The present-day equipment leasing and finance industry, characterized by stiff competition, diminishing profit margins, and exigent regulatory oversight, must take advantage of the best that contemporary business research has to offer, especially applied research aimed at helping companies become more agile and efficient in their day to day operations.
Recent advances in the area of forecasting, for example, can be of significant value for lenders/lessors in this industry, whose performance depends greatly on their ability to avoid poor credit risks. Indeed, given the magnitude of financial resources involved in such decisions, even small improvements in forecast accuracy can add substantially to a company's bottom line.
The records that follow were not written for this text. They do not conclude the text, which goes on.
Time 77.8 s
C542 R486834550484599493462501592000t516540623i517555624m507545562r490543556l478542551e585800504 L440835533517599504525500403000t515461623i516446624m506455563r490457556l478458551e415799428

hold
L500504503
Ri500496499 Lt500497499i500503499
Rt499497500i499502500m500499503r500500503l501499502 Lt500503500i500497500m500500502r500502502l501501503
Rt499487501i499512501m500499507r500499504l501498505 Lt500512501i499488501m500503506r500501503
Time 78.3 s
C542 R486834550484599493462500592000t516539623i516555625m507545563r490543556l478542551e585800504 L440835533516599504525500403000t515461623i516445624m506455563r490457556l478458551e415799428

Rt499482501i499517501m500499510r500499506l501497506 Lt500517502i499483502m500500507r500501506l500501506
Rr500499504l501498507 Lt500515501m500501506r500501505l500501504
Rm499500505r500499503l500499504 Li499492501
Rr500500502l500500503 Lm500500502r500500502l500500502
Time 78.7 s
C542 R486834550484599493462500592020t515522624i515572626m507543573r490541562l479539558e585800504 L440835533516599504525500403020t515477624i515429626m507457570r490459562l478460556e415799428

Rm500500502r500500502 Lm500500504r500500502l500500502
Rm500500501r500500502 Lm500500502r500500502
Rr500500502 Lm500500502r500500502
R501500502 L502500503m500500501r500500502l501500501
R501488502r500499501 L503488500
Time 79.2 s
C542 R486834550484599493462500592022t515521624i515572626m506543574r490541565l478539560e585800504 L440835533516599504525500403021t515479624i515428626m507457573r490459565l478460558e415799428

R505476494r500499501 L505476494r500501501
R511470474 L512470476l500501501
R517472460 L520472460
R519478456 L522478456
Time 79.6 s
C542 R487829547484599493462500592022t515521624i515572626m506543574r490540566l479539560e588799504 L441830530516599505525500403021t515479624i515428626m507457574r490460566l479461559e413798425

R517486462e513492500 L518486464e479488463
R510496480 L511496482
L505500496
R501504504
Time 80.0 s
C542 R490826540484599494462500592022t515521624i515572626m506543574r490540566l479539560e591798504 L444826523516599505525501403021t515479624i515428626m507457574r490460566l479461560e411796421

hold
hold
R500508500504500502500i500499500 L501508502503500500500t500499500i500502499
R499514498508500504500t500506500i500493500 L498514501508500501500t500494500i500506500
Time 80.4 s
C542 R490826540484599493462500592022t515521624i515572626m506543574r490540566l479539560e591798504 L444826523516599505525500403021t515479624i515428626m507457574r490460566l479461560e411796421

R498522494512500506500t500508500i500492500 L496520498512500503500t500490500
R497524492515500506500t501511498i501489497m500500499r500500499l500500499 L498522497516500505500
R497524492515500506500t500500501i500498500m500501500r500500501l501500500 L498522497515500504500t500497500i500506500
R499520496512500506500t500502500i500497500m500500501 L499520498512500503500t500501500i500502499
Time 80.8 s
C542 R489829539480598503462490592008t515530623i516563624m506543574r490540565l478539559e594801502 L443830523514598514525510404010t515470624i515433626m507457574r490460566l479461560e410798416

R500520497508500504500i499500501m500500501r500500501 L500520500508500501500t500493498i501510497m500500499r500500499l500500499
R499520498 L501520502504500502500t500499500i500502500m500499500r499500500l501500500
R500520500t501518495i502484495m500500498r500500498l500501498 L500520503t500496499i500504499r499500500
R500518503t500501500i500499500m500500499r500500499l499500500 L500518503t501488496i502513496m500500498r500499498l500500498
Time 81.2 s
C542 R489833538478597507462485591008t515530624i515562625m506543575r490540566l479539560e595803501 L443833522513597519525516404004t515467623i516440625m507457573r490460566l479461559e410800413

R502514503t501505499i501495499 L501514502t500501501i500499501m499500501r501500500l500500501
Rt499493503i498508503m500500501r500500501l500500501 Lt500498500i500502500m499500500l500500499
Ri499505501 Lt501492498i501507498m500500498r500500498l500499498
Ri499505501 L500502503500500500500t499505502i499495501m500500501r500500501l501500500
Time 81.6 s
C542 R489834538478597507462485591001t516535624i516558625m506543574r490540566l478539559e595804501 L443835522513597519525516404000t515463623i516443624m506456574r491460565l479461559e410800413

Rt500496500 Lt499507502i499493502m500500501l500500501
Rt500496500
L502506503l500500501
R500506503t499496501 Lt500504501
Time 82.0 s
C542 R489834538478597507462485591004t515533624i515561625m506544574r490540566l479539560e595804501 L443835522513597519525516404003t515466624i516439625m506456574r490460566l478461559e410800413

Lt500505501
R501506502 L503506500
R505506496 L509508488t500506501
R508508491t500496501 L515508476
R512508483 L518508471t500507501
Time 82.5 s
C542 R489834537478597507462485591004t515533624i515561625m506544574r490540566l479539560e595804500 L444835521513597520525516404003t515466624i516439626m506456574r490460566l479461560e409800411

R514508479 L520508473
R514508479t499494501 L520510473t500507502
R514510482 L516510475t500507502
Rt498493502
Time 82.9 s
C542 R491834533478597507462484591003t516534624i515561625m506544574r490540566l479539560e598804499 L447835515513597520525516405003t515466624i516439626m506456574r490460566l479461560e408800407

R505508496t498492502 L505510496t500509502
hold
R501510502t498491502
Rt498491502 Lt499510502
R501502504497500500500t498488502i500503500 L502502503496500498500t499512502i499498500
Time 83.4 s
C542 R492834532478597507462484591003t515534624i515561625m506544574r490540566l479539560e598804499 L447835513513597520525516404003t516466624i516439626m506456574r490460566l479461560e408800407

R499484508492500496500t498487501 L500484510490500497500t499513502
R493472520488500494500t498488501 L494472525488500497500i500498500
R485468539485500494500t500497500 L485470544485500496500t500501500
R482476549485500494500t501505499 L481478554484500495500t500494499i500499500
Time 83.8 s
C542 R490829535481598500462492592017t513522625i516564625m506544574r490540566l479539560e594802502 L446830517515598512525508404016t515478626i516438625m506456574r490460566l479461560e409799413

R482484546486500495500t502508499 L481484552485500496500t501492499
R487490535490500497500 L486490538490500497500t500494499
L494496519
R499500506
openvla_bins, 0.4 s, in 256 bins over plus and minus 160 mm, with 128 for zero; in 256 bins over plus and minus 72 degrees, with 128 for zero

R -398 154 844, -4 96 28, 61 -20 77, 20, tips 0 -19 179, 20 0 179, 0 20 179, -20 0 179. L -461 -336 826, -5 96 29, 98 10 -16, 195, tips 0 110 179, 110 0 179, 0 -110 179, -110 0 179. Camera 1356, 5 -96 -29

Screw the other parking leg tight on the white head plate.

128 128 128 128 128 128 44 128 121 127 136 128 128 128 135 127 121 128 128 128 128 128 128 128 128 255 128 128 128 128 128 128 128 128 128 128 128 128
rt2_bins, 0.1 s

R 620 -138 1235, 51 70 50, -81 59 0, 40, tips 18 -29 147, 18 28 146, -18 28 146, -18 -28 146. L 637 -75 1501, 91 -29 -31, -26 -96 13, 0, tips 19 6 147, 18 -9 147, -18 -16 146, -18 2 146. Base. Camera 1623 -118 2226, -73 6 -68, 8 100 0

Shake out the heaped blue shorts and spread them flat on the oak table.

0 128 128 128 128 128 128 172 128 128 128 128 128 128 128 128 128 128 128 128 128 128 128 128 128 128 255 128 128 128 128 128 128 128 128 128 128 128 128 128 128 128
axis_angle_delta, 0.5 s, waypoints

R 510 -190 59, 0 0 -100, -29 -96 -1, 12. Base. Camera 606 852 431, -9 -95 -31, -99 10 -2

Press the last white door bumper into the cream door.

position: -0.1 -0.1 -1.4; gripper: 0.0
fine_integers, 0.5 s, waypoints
Results of the present research offer evidence of an opportunity for marked improvements in default forecasting accuracy when key predictor variables and an appropriate statistical classification model are used to identify credit risks. Most interestingly, the composite PayNet Rating Score, a metric based upon conventional demographic variables and a company's prior leasing/ borrowing history, has proven to be an outstanding predictor of credit risk in all three of the classification models investigated. Other predictor variables from the PayNet Database that appear to yield good classification accuracy in these models include past-due history, number of open contracts; and to a lesser extent, geographic region, public/private ownership, government/ non-government contracts, and ease of credit access. Most surprising, however, has been the superior, comparative performance of the linear discriminant model which, in many circumstances, has yielded classification accuracies as much as 10 percent better than the competing logistic regression and neural network models. This is not an inconsequential result (statistically or practically speaking), in an industry where analysts are struggling to improve classification accuracies by just 1 or 2 percent. In short, we would advise credit analysts in the industry to seriously consider modeling their credit risks (loan/lease default) with a linear discriminant model; using the PayNet Rating Score, history of Past Due Experience, and Number of Open Contracts as independent variables. Programming this procedure is SPSS is straightforward.